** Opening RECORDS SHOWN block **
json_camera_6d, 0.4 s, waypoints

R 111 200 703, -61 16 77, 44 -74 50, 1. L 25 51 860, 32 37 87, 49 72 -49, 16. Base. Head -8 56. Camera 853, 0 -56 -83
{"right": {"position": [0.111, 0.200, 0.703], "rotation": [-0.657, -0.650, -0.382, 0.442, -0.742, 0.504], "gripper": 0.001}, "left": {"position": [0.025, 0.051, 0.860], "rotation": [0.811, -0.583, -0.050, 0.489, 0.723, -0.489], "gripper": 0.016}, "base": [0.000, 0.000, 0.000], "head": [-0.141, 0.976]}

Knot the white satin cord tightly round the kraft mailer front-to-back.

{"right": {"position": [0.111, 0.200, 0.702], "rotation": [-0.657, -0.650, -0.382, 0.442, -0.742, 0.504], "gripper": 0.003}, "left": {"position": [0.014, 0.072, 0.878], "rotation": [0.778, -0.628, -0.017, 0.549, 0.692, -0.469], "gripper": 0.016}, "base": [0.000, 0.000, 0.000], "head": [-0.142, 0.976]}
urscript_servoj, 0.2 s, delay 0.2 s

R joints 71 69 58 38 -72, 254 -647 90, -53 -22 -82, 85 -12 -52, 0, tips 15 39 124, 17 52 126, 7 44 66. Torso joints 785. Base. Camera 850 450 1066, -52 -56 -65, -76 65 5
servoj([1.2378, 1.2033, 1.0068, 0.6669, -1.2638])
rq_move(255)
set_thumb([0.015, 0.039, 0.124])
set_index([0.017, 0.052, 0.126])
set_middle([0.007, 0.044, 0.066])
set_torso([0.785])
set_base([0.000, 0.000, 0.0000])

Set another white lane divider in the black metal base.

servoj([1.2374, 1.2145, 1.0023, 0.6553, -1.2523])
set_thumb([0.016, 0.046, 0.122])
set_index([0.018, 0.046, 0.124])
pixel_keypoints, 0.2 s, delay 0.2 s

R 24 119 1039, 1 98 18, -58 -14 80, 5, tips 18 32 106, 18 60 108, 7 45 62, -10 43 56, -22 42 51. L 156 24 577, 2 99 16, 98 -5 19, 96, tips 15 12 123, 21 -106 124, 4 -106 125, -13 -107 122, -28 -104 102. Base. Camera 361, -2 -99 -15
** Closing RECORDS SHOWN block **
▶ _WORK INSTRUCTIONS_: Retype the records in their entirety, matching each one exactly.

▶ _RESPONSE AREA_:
json_camera_6d, 0.4 s, waypoints

R 111 200 703, -61 16 77, 44 -74 50, 1. L 25 51 860, 32 37 87, 49 72 -49, 16. Base. Head -8 56. Camera 853, 0 -56 -83
{"right": {"position": [0.111, 0.200, 0.703], "rotation": [-0.657, -0.650, -0.382, 0.442, -0.742, 0.504], "gripper": 0.001}, "left": {"position": [0.025, 0.051, 0.860], "rotation": [0.811, -0.583, -0.050, 0.489, 0.723, -0.489], "gripper": 0.016}, "base": [0.000, 0.000, 0.000], "head": [-0.141, 0.976]}

Knot the white satin cord tightly round the kraft mailer front-to-back.

{"right": {"position": [0.111, 0.200, 0.702], "rotation": [-0.657, -0.650, -0.382, 0.442, -0.742, 0.504], "gripper": 0.003}, "left": {"position": [0.014, 0.072, 0.878], "rotation": [0.778, -0.628, -0.017, 0.549, 0.692, -0.469], "gripper": 0.016}, "base": [0.000, 0.000, 0.000], "head": [-0.142, 0.976]}
urscript_servoj, 0.2 s, delay 0.2 s

R joints 71 69 58 38 -72, 254 -647 90, -53 -22 -82, 85 -12 -52, 0, tips 15 39 124, 17 52 126, 7 44 66. Torso joints 785. Base. Camera 850 450 1066, -52 -56 -65, -76 65 5
servoj([1.2378, 1.2033, 1.0068, 0.6669, -1.2638])
rq_move(255)
set_thumb([0.015, 0.039, 0.124])
set_index([0.017, 0.052, 0.126])
set_middle([0.007, 0.044, 0.066])
set_torso([0.785])
set_base([0.000, 0.000, 0.0000])

Set another white lane divider in the black metal base.

servoj([1.2374, 1.2145, 1.0023, 0.6553, -1.2523])
set_thumb([0.016, 0.046, 0.122])
set_index([0.018, 0.046, 0.124])
pixel_keypoints, 0.2 s, delay 0.2 s

R 24 119 1039, 1 98 18, -58 -14 80, 5, tips 18 32 106, 18 60 108, 7 45 62, -10 43 56, -22 42 51. L 156 24 577, 2 99 16, 98 -5 19, 96, tips 15 12 123, 21 -106 124, 4 -106 125, -13 -107 122, -28 -104 102. Base. Camera 361, -2 -99 -15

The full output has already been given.